5.5. Limitations and Future Research
This study had several limitations.
Three caveats deserve to be flagged. In terms of measurement, Twitter is only one platform and is much smaller in Thailand than Facebook or LINE [
54], with a user base that skews urban, young, and bilingual. Visually oriented platforms such as Instagram and TikTok and messaging services such as LINE and WeChat may generate cascades of different intensities and content compositions; therefore, our estimates should be read as a conservative benchmark for the sub-population that Twitter actually reaches. Moreover, the 2019 data capture a pre-pandemic platform landscape in which Twitter occupied a different competitive position; the subsequent rise of algorithmically curated, video-first platforms such as TikTok may generate cascades of different temporal velocities and content modalities, making our text- and timestamp-based estimates a conservative baseline for the visual-platform era. Twitter sparsity and partial geocoding further qualify the buzz variable, but the EWMA smoothing, district and date fixed effects, and the IV-to-OLS coefficient gap [
49] together accommodate this profile.
On the dependent side, the GPS sample is taxi-borne. It over-represents international and upper-middle-class tourists, longer cross-district trips, and evening movement, while under-representing backpackers, public transport commuters, and walking-only tourists. The congestion proxy also captures vehicular rather than pedestrian crowding. Integrating taxi GPS with BTS tap-in/tap-out data, mobile-phone trajectories, or on-site pedestrian surveys would broaden both the sampling frame and the congestion measurement in future work.

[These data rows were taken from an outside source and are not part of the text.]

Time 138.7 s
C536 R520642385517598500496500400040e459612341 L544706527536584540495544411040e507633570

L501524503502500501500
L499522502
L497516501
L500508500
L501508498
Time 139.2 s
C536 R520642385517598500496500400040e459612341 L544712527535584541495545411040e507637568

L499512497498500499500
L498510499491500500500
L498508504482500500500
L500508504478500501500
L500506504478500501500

On identification, the Bartik instrument is weak in the pre-festival period and we therefore confine IV inference to the During and After windows. The Borusyak–Hull shift-orthogonality test [
21] returns a positive correlation that we attribute to the common-shock structure of Songkran; thus, the causal argument rests on the joint strength of the temporal lag, placebo permutation, three-IV convergence, and diffuse Rotemberg weights rather than on any single diagnostic. Because buzz is measured at the district level rather than the individual level, individual-level causal claims would require an exposure-representativeness assumption that our data do not directly test.

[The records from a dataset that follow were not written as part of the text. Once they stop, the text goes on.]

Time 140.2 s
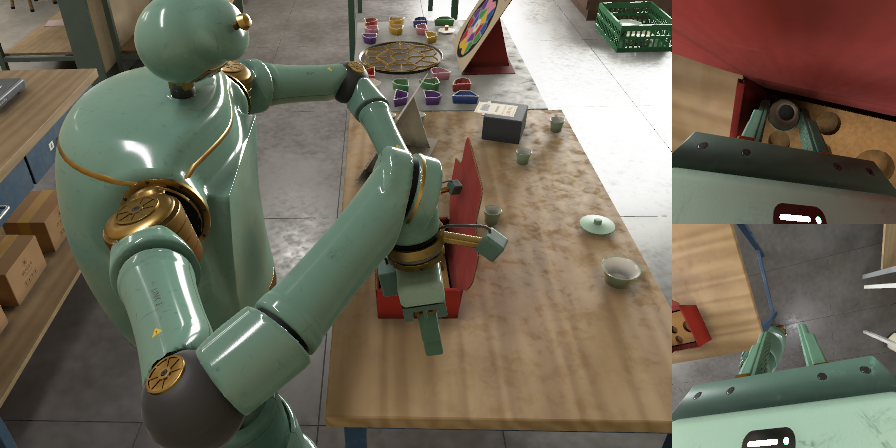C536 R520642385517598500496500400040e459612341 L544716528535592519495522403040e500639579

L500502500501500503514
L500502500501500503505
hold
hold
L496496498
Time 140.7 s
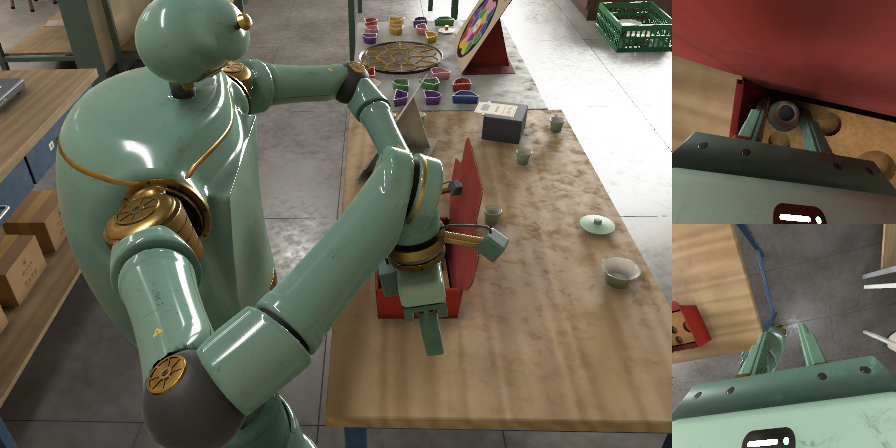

Future work could profitably integrate multiple social media platforms, run experimental designs that manipulate buzz intensity in controlled settings, and follow DMO social media interventions longitudinally to test whether they produce sustained changes in the spatial patterns of tourists. Adding sentiment analysis would also enrich our understanding of how the valence of online discussion differentially shapes spatial choices. Because our buzz variable captures volume rather than valence, we cannot decompose the cascade into attraction-driven and warning-driven components; future work incorporating sentiment classification could test whether negative buzz (e.g., crowding complaints) attenuates or, paradoxically, amplifies the cascade through a curiosity or fear-of-missing-out channel.